MoEモデル(Qwen 35B A3B)において、R9700(Vulkan)は生成 127.4 tok/s、B70は150W制限解除後でも78.31 tok/sと明確な差がつきます。電力条件に加え、ドライバやVulkan/SYCLカーネル最適化の差が出ていると見られます。

素の生成性能でNVIDIAやAMDの上位環境に勝てるわけではありません。また、国内価格で見るとB70とR9700の差は数万円規模であり、B70だけを「激安」とは言えません。

それでも、B70 + MTP構成にすることで、国内では50万円台後半〜60万円台以上になりがちなBlackwell 32GBカードの素の生成速度(~34 tok/s)に近い使用感を、20万円台のB70で狙える というのは大きな魅力です。R9700に対しては絶対性能で負けますが、150W運用・SYCL構築・MTPを含めた実運用の落としどころとして、B70は十分に成立します。


運用で得られたノウハウ・注意点

1. プロセス多重起動によるカーネルハング対策(advisory lock)

32GB VRAMがあっても、31Bモデル運用中に誤って別のベンチマークやサーバーを起動すると、VRAM枯渇からOSごとハングアップすることがありました。

対策として、本番サーバー起動スクリプトとベンチマークスクリプトの間で共通のファイルロック(flock)を取得するようにしています。

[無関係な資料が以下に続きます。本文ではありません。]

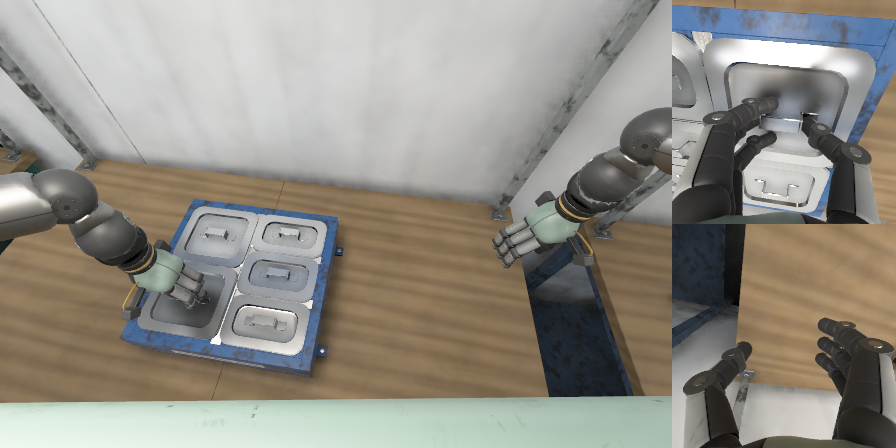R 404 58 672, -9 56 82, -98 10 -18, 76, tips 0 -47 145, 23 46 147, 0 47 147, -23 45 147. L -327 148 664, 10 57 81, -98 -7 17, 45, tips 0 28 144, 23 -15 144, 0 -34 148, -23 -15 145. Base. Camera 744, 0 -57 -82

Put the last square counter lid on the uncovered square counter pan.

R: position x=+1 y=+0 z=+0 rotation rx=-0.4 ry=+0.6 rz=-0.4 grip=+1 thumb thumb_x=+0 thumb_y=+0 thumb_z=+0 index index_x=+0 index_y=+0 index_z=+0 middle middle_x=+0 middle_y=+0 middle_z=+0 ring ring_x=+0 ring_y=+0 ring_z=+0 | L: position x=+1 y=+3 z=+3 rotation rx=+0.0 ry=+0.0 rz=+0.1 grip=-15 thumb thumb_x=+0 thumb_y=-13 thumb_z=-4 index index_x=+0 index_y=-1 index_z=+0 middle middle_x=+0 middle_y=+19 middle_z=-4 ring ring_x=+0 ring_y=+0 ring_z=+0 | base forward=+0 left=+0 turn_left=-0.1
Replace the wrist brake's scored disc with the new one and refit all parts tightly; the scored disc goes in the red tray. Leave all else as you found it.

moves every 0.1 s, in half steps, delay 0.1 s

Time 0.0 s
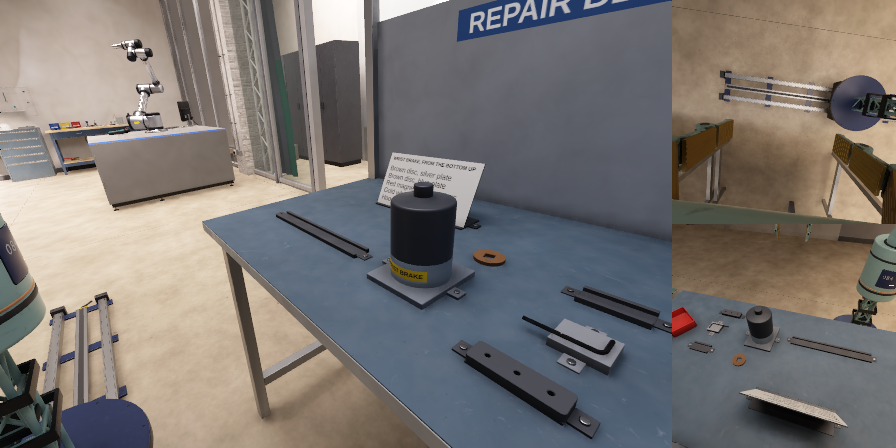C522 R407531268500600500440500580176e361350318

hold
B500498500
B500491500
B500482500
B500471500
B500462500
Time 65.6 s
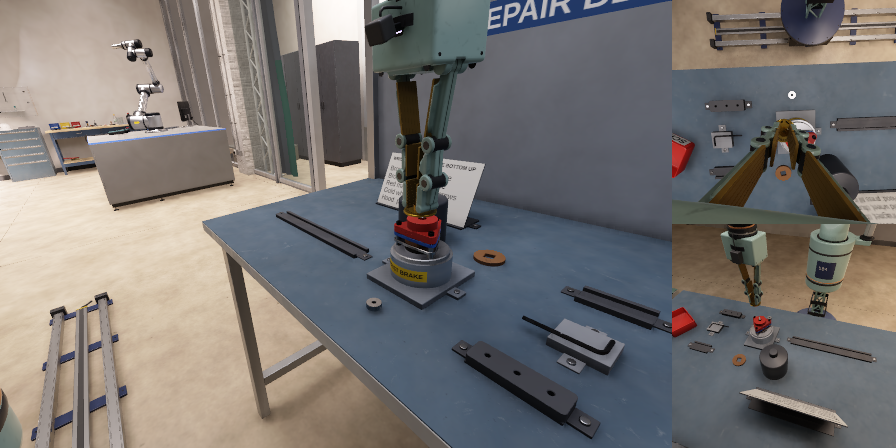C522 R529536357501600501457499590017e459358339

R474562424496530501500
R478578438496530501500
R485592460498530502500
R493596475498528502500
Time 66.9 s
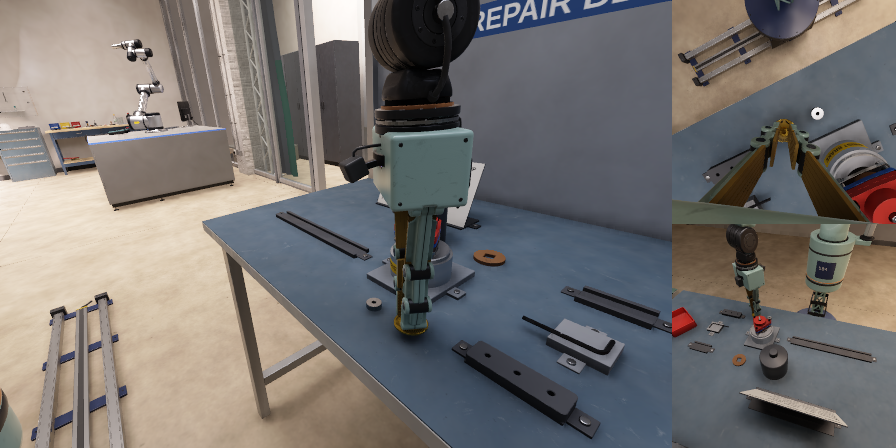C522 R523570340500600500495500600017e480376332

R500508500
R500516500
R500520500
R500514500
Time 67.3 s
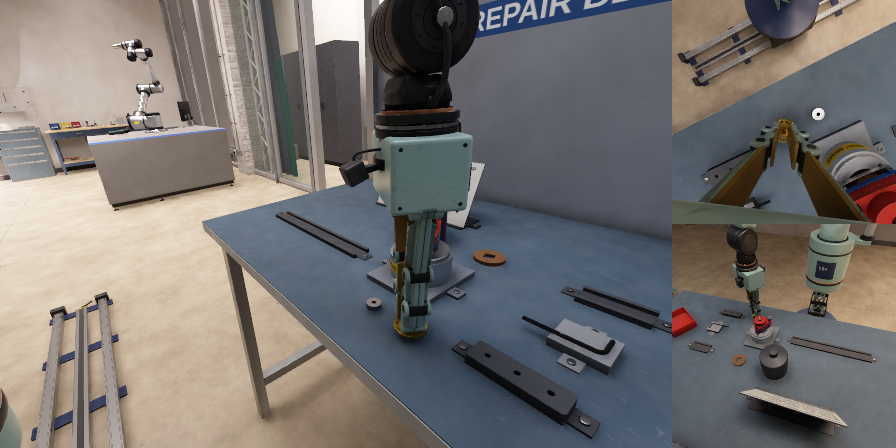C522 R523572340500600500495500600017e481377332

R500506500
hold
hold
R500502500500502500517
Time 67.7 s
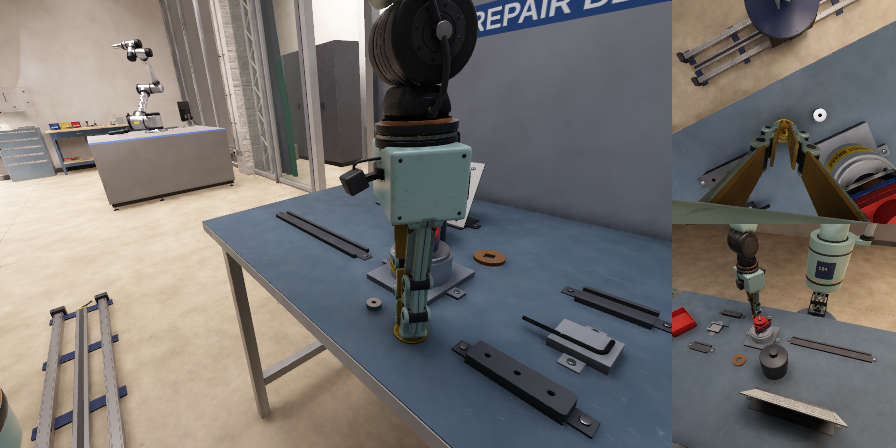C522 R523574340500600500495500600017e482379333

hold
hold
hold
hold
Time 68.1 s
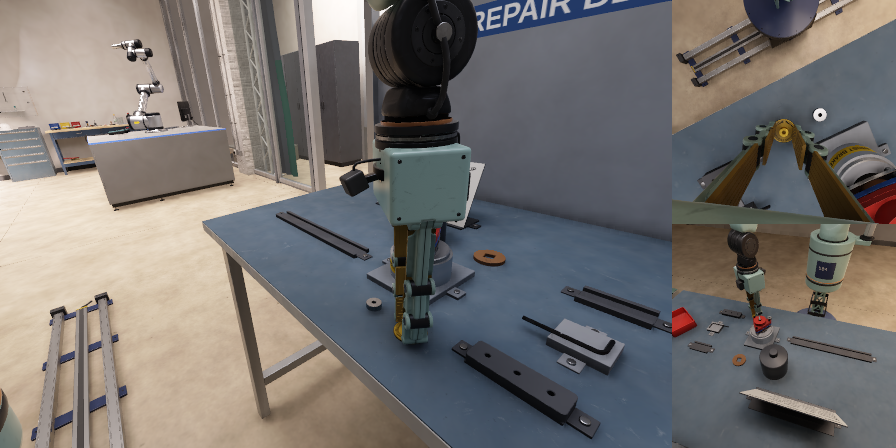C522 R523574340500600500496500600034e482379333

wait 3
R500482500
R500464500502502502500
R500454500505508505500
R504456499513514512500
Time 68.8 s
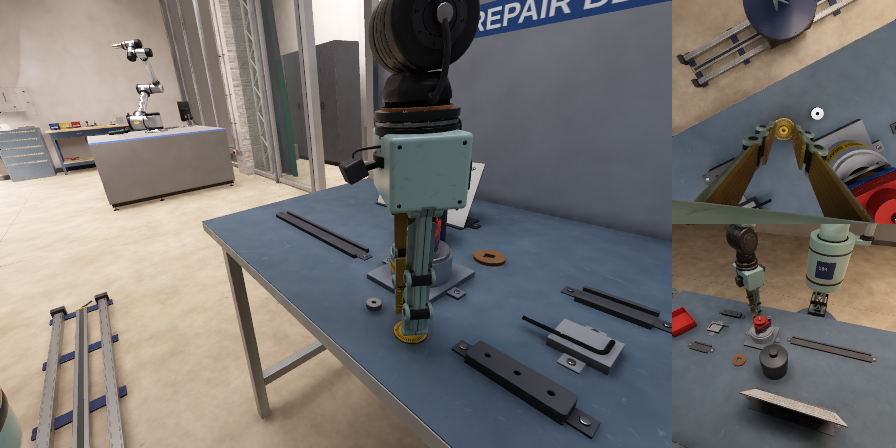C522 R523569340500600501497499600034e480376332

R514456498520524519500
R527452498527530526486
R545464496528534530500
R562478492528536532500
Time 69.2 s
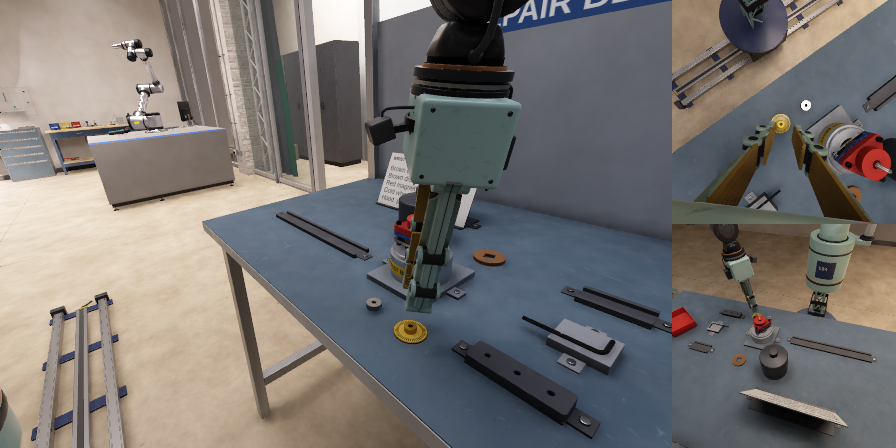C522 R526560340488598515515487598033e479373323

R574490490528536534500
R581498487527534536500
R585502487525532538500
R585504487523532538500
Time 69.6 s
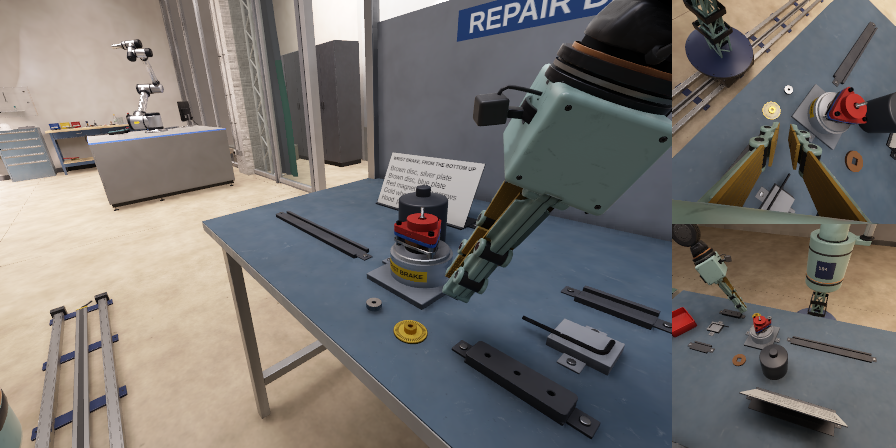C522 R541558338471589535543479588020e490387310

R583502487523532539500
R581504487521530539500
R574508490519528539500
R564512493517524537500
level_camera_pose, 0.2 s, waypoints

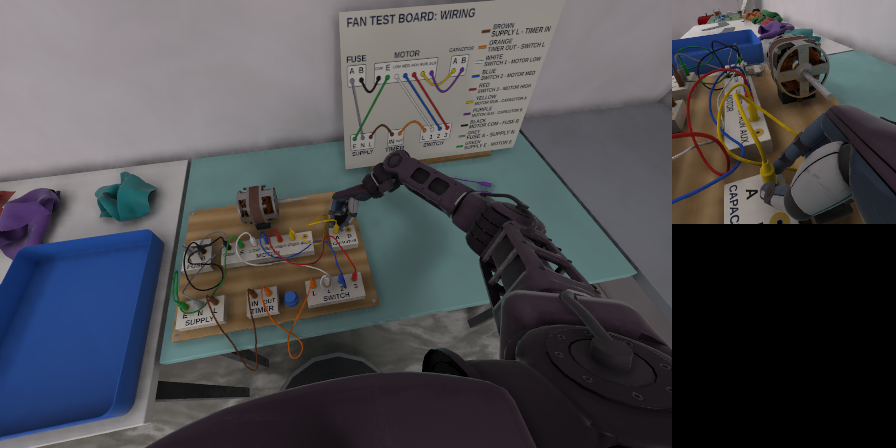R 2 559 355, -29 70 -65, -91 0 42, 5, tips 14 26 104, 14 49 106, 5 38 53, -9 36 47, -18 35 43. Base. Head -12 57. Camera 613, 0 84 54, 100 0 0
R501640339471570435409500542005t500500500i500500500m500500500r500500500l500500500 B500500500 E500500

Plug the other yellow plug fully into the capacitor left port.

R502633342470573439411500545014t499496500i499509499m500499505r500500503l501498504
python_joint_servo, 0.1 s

LOCKFILE="/run/user/$(id -u)/llama-b70.lock"
exec 200>"$LOCKFILE"
flock -n 200 || { echo "GPU is busy (locked by another process)"; exit 1; }

2. Intel GPUでローカルLLMを運用する現実

  • 導入のハードル: CUDAのように「ドライバを入れてバイナリを落とせば即使える」状態ではありません。oneAPIでのソースビルドや環境変数調整が必要です。
  • フレームワークの制約: llama.cpp はSYCLサポートが手厚いですが、vLLMSGLang などの他のサービングフレームワークではNVIDIAに比べてセットアップの手間がかかります。
  • 再現性の担保: 前述の通りCompute Runtimeの更新で突然推論が壊れることがあるため、安定版パッケージの固定(hold)は必須です。

まとめ

Intel Arc Pro B70 32GBは、万人向けの「挿すだけで最速のGPU」ではありません。

しかし、

  • 国内20万円台で手に入る32GB ECC VRAM
  • 150W制限下でも31B Dense Q4を約22 tok/s、MTP併用で約34 tok/sで動かせる実力
  • Vision Projector + 長大コンテキストを余裕で飲み込むキャパシティ

を備えています。国内価格ではR9700との差は大きくありませんが、RTX PRO 4500 Blackwellとは価格帯が明確に異なります。「静音・低発熱で30B超級のローカルLLMを24時間運用したい」かつ「50万円超の32GB GPUまでは出しにくい」用途において、B70は現実的な選択肢 に仕上がっています。

「ローカルLLMならCUDA一択」と思っている方も、選択肢のひとつとして検討してみてはいかがでしょうか。